Seorang yang sudah dewasa pemikirannya dan cukup pengalamannya tentu tahu keuntungan apa saja kalau seorang tokoh mempunyai jamaah/pengikut ribuan orang. Apalagi seorang yang sudah biasa bersinggungan dengan organisasi tentu lebih paham keuntungan apa saja apabila sesorang tokoh mempunyai ribuan jamaah/pengikut. Bahkan, andai si kyai/gus/habib memberikan jamuan/makanan gratis sekalipun kepada jamaahnya setiap acara ritual bid'ah yang ia pimpin tetap saja si habib/kyai/gus masih bisa untung secara ekonomi. Bagaimana caranya? Bagi habib/kyai/gus yang sudah berpengalaman, biasanya mengajukan proposal pembiayaan buat acara ritual bid'ahnya ke instansi pemerintah maupun swasta. Selain itu, dari ribuan jamaah yang ada juga akan otomatis muncul donatur-donatur bagi jamaah yang mampu secara ekonomi kalau tahu si habib/kyai/gus mengeluarkan biaya pribadi untuk menjamu jamaahnya. Sedang dari segi sosial, tentu strata sosial si kyai/gus/habib akan naik kalau mempunyai jamaah ribuan orang. Masih banyak keuntungann-keuntungan yang lain, tapi tidak akan saya bahas panjang lebar di sini.

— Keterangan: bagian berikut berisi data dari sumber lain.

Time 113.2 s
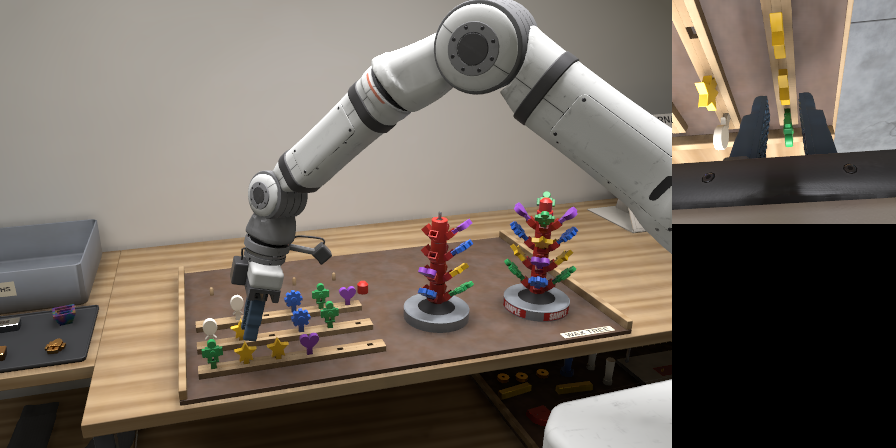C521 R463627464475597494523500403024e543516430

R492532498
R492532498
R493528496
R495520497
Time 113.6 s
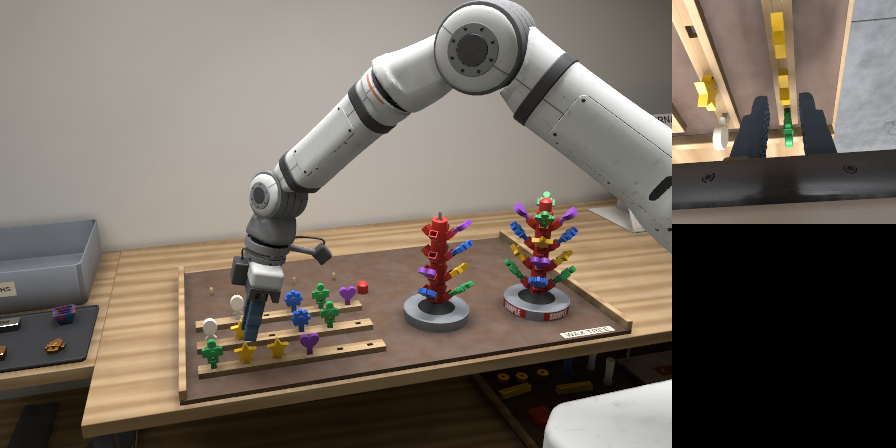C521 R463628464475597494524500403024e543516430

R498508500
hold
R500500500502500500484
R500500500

Bagaimana dengan tradisi NU di kampung-kampung. Di kampung-kampung yang secara kultural NU, maka akan sering kita temui ritual tahlilan, baik saat ada orang meninggal maupun sesudahnya. Ada juga acara Manakiban untuk orang yang mau punya hajat. Ada juga acara berjanjen (dibaan) untuk kelahiran bayi. Apa keuntungan bagi tokoh agama, dengan ritual bid’ah macam tahlilan, manakiban, dan berjanjen?. Dalam kultural NU dikenal amplop/slawat berisi uang untuk kyai/gus/habib untuk imam ritual-ritual bid’ah tersebut.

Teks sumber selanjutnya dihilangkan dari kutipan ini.